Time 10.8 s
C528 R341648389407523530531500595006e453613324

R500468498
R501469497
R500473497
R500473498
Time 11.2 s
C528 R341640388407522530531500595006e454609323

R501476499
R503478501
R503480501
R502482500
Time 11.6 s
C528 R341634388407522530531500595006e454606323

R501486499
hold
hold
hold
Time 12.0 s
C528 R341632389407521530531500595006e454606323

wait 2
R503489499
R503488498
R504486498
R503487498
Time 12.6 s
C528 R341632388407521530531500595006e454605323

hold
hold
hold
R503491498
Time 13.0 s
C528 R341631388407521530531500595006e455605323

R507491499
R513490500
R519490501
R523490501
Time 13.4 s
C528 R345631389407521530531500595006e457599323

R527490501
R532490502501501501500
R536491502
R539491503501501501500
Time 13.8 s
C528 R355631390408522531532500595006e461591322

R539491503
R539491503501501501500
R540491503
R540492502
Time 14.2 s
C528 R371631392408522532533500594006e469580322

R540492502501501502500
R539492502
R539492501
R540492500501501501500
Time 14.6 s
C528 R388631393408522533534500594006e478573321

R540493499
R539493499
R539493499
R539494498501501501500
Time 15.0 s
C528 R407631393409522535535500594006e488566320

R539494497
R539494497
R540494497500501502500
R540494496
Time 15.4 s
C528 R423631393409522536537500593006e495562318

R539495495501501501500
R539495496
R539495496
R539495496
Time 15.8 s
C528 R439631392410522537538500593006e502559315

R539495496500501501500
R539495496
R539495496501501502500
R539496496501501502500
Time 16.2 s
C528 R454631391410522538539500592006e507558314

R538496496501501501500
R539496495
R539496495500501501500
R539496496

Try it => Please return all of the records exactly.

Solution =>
Time 10.8 s
C528 R341648389407523530531500595006e453613324

R500468498
R501469497
R500473497
R500473498
Time 11.2 s
C528 R341640388407522530531500595006e454609323

R501476499
R503478501
R503480501
R502482500
Time 11.6 s
C528 R341634388407522530531500595006e454606323

R501486499
hold
hold
hold
Time 12.0 s
C528 R341632389407521530531500595006e454606323

wait 2
R503489499
R503488498
R504486498
R503487498
Time 12.6 s
C528 R341632388407521530531500595006e454605323

hold
hold
hold
R503491498
Time 13.0 s
C528 R341631388407521530531500595006e455605323

R507491499
R513490500
R519490501
R523490501
Time 13.4 s
C528 R345631389407521530531500595006e457599323

R527490501
R532490502501501501500
R536491502
R539491503501501501500
Time 13.8 s
C528 R355631390408522531532500595006e461591322

R539491503
R539491503501501501500
R540491503
R540492502
Time 14.2 s
C528 R371631392408522532533500594006e469580322

R540492502501501502500
R539492502
R539492501
R540492500501501501500
Time 14.6 s
C528 R388631393408522533534500594006e478573321

R540493499
R539493499
R539493499
R539494498501501501500
Time 15.0 s
C528 R407631393409522535535500594006e488566320

R539494497
R539494497
R540494497500501502500
R540494496
Time 15.4 s
C528 R423631393409522536537500593006e495562318

R539495495501501501500
R539495496
R539495496
R539495496
Time 15.8 s
C528 R439631392410522537538500593006e502559315

R539495496500501501500
R539495496
R539495496501501502500
R539496496501501502500
Time 16.2 s
C528 R454631391410522538539500592006e507558314

R538496496501501501500
R539496495
R539496495500501501500
R539496496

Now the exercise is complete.